Wednesday, October 27, 2010

Back to basics!

I've started writing in my diary again.
I used to yeaaaars ago, till the age of 12 or 13 I think.
At the time the highlight of my week used to be stuff like " I took this new kinda candy to school today and shared it with my friends. They all liked it. I am happy (cos I was popular for that one day, not cos of my generous giving spirit)!"

:P

For some weird reason, I find it easier to articulate when I'm writing as opposed to typing. Not sure why that is. And this is true even though I'm more careful about what I write than what I blog. Cos you know... blogged stuff can be deleted, but what's written is more permanent! I don't want to take a look through my diary 5 years hence and see an entry about boy-trouble and crap and think "sheeesh! How silly was I!" And god forbid someone ELSE read my entries and think the same! *horrors*

So yeah.. I'm writing more and blogging less.. all the better I'd say... considering that this blog is in dire need of a major revamp.


On other news... my keychain... which I'd been carrying around since 2003, broke.
I was in a involved in a drunken tug-of-war with a friend who was trying to drive me home but I wouldn't let him cos I insisted on driving. He got the keys and I got the keychain.
That keychain was my link to Delhi. I got it from the place I was working at at the time.
It made me a little sad, but maybe it's a little fitting. It was time to change I guess.

Gonna sign off with this quote from Grey's Anatomy:

Change; we don’t like it, we fear it, but we can't stop it from coming. We either adapt to change or we get left behind. And it hurts to grow, anybody who tells you it doesn’t is lying. But here's the truth...the more things change, the more they stay the same. And sometimes, oh, sometimes change is good. Oh, sometimes, change is...everything.

Friday, October 22, 2010

Life - a blink and it's over.

I've been busy.
I've been going to Abu Dhabi every weekend for the F1 marshal training. Which leaves me exhausted as it's a 150km drive away, and once I get there, I have to stand in the sun for endless hours watching cars whizz by at lightning speed while trying to capture the numbers of the cars and do the usual marshaling thing.
Then there's Gitex . As I work in IT, this is one of our biggest events of the year.

On top of it all, my mum's been nagging me about the whole marriage thing.
I'm 29 years old, and you'd think that the nagging would stop and they'd just let me be.

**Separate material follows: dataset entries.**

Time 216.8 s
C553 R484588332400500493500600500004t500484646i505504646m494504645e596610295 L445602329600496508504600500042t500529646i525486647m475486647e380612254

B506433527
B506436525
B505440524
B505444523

But no. They still try to set me up, still try to "reason with" me and make me " think straight".
Yesterday, mom said that I need to get married to have someone to go to when my parents are not around anymore.
I would put that as Reason#234 from my mom's list of "Reasons to Marry". (and no, love does not figure in the list).

I thought a lot about what she said. About what I'd do when my folks aren't there anymore. Who would be there? I was thinking about what she said about how I don't have anyone.
And earlier this evening, I got a text from S.
Our friend H's dad had passed away.
H, her mom and her sister had left for India just the previous night and today, in the afternoon, while her dad was taking a nap, he died in his sleep.
It was a peaceful death. Her younger brother was the only one in the house at the time, and he called the cops when he failed to wake his dad up. The medics said he'd been dead for 3 hours.

Life is so fleeting. And we waste so much of it doing insignificant tasks and stuff that doesn't really count for anything. But then again, who's to say what is significant and what is not, right?

I wonder now... what have I done that was of any significance? Will I be given the chance to find out? What is to become of me?